Researchers at the Center for Strategic and International Studies predict that by 2025 water will be the most grave resource problem in the global economy. By uswaternews.com in the last 25 years water utilities usually topped the list of the best performing industry groups in the U.S. stock market on a total return basis.

Piman is an Engineering Information Management System (EIMS) for all phases of the water treatment project life cycle – plant engineering, detailed design, procurement, construction and maintenance.

• It is an expert system formalizing the implicit knowledge and expertise of the water treatment projects engineering and setting out its automation principles and standards.
• It is a powerful navigator leading an engineer through the intricacies of the project development and making all activities transparent to all the participants.
• It is a friendly and truly intelligent environment without learning curve, creating an illusion of simplicity in the face of essential complexity.
• It is internet-centered and shares all the advantages of industrial- strength applications - scalability, client authentication and authorization, data backup and protection, and multiple client concurrent operation.
• It is suitable for a single desktop computer or a global network of 10,000 employees.
• It can run on any platform, has a small footprint and doesn’t require any administration.
• It is usable "out of box" without any customization. Piman performance is optimized for speed and low memory requirements.

Standard EIMS features

Single data repository lies beneath the popular notion of a Single Point Of Entry (SPOE) into the project. It means concurrent uploading, downloading, viewing and modifying the same version of the document - schedule, specification, budget proposal or drawing - from any location. Decision-making processes will be based on reliable and up-to-date information transparent to all the project participants. It gives freedom to concentrate on project engineering rather than waste time on the project data updates management.
The selected data repository model (3-tier server) suits best the collaborative design approach adopted in Piman. Depending on the company size, different database "back-ends" are recommended: H2, Apache Derby RDBMS, IBM DB2 Express-C, OracleX and others.
 
Outstanding issue tracking. The present practice is to discuss the problems at the daily or weekly technical meetings - prioritize and assign the problem to a staff member for analysis, and establish a due date for its resolution. The burden of the problem follow-up is often assigned to the process engineer inundated with hundreds of other problems. So the most frequently used question at the technical discussions becomes "Do you remember.....?" Its close companion is the "...I thought he was doing it..." situations. The result of this practice is straightforward - buildup of forgotten issues, the problem biased prioritization, resolution of the same problems twice, and escalating time losses.
Piman logs and tracks identified problems and ensures that they are corrected. It periodically reports on problem status and process metrics through email alerts, and auto- assigns problems to predefined specialists (e.g. the pump expert). It automatically notifies the assignee of the new assignment and the due date. The issues are viewed in one place and may be easily searched through according to date, status, contents, assignees and results. Such kind of information is a solid basis for trend analysis related to number of problems detected, rate of problem correction, source of the error (e.g., bad process, unclear requirements, poor testing, etc.), and the areas of the design where problems occur most frequently. It helps to adjust priorities and staffing resources, to improve the engineering standards, increase employee accountability with visibility into individual productivity levels.
Unlike its counterparts, in issue tracking Piman goes even further: issues, statistics and metrics may be easily (by a button click) tied to any item of P&ID, any group (supply package, control module or junction box), to the one-line diagram, request for quotation, drawing, or time planner activity. Important to note that this system doesn't require any setup - serious drawback of any stand-alone commercial product - as it is only a thin layer atop the Piman core one.

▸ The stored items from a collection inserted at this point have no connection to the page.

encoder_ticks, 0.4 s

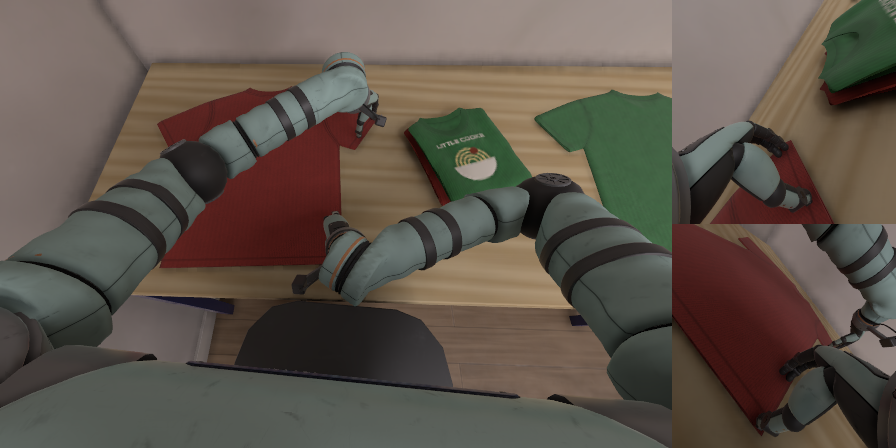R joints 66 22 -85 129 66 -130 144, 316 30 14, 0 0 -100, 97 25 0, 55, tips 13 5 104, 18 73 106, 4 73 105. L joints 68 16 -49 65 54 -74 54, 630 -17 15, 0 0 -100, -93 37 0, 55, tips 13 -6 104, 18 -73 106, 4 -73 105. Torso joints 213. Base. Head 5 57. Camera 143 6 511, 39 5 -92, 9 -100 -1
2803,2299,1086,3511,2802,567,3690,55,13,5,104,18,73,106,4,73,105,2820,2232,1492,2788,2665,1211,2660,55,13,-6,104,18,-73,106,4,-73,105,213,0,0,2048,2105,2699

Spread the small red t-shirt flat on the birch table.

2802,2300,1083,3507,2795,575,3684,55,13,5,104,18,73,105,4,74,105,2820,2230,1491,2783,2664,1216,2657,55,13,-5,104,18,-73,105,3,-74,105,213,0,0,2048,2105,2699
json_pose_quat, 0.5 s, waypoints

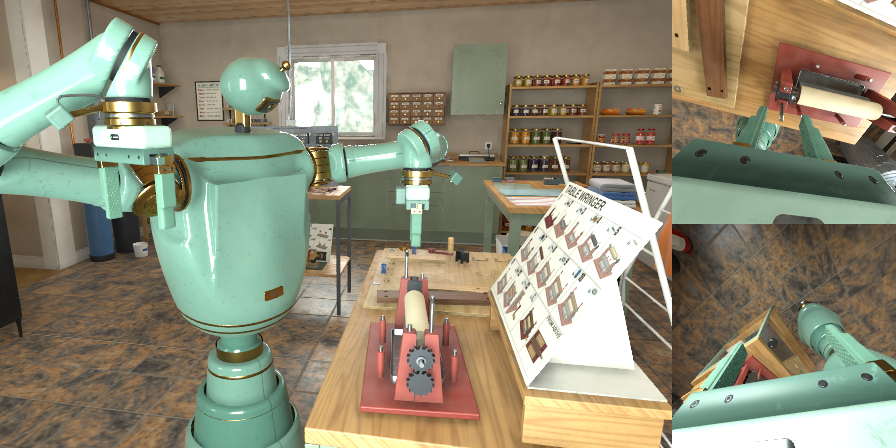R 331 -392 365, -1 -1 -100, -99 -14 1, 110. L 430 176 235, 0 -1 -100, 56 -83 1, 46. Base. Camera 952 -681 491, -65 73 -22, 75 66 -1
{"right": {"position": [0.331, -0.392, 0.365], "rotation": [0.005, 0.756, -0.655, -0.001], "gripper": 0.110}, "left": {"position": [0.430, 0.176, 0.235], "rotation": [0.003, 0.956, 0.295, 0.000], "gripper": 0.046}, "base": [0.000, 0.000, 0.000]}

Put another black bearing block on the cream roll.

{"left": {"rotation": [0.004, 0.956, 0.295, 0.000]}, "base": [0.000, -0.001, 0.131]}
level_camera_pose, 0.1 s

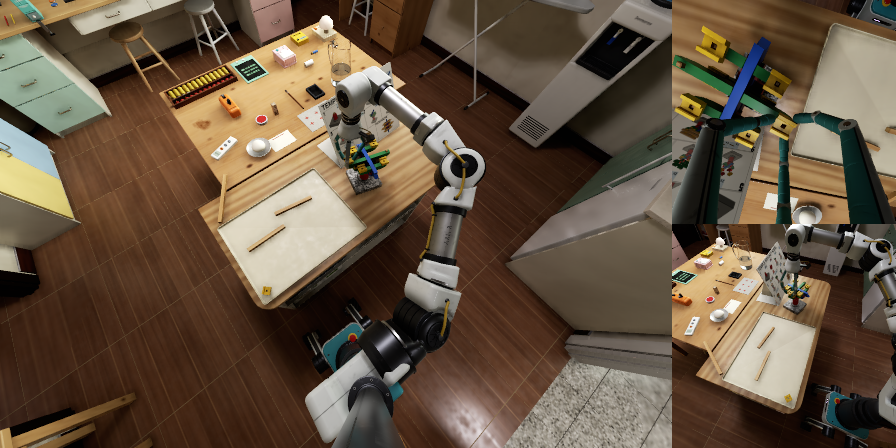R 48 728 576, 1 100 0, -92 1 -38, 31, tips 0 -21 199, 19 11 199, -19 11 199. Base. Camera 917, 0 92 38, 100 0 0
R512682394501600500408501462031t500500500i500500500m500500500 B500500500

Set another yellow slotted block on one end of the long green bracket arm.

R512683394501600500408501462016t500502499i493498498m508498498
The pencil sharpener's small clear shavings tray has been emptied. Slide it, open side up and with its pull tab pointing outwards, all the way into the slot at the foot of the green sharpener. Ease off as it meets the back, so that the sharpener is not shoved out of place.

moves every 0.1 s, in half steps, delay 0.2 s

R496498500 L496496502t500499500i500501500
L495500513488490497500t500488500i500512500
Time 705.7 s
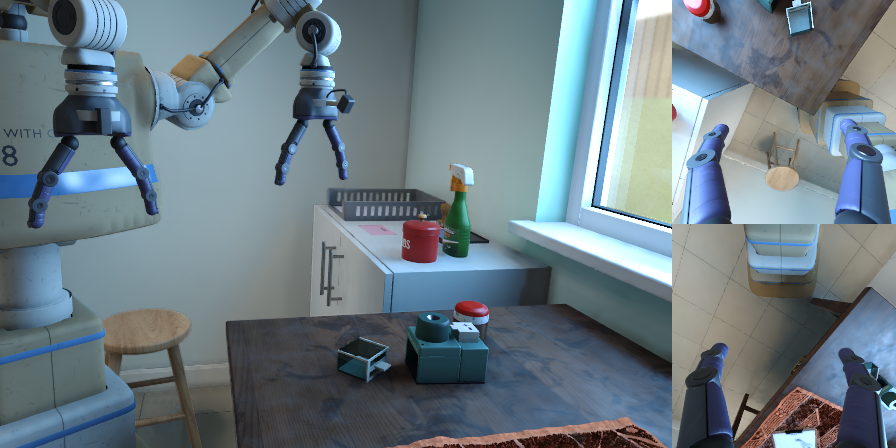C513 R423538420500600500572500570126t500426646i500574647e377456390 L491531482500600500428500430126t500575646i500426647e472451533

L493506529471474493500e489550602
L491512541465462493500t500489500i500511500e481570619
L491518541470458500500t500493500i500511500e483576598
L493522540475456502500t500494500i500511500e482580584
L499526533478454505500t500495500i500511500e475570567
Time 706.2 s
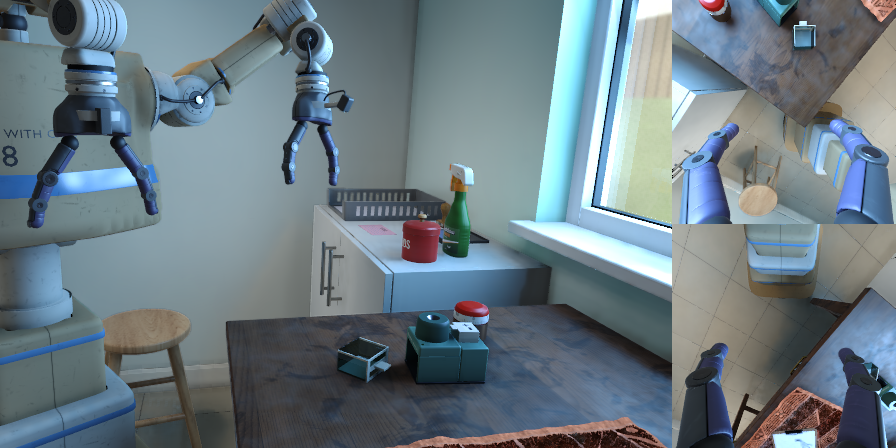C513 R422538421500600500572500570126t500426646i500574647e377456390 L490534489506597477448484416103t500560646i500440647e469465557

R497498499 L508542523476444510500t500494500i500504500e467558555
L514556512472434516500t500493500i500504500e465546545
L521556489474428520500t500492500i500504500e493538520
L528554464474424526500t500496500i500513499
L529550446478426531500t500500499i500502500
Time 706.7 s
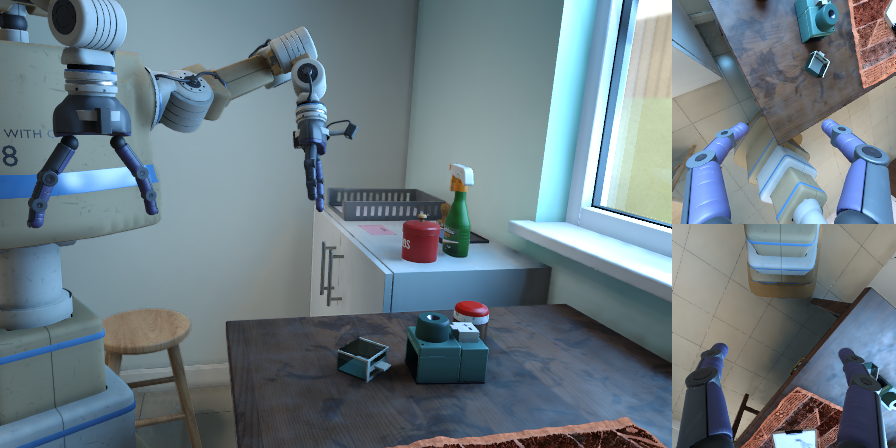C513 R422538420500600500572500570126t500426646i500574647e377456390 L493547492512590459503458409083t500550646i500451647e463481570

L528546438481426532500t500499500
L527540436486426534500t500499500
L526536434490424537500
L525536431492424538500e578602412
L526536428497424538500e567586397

Document revision and approval. Piman manages P&IDs and specifications revisions and approvals meticulously and with unmatched exactness - every motion is watched and every update is automatically recorded. Depending on the P&ID status Piman may store revisions or immediately email them to the topic subscribers, sort and search them, and delete the old ones. Contrary to the old-fashioned practice, the revision content is separated from the documents - P&IDs, specifications, equipment lists, piping lists, etc... This drastically reduces the information volume transmitted with the revision batch. Move from the revision to item is as simple as a mouse click. Piman sorting revisions to topics is fully automated and further decreases the volume of irrelevant information sent. Very useful feature is a garbage collection - automatic erasure of the outdated revisions from the database. Piman simplifies the most cumbersome tasks in document management: review and approval of documents. It is flexible enough to enable the user to define all requirements of this process and modify them as needed throughout the cycle. He or she can predefine all relevant elements to the review and approval process including individuals involved, formats and deadlines.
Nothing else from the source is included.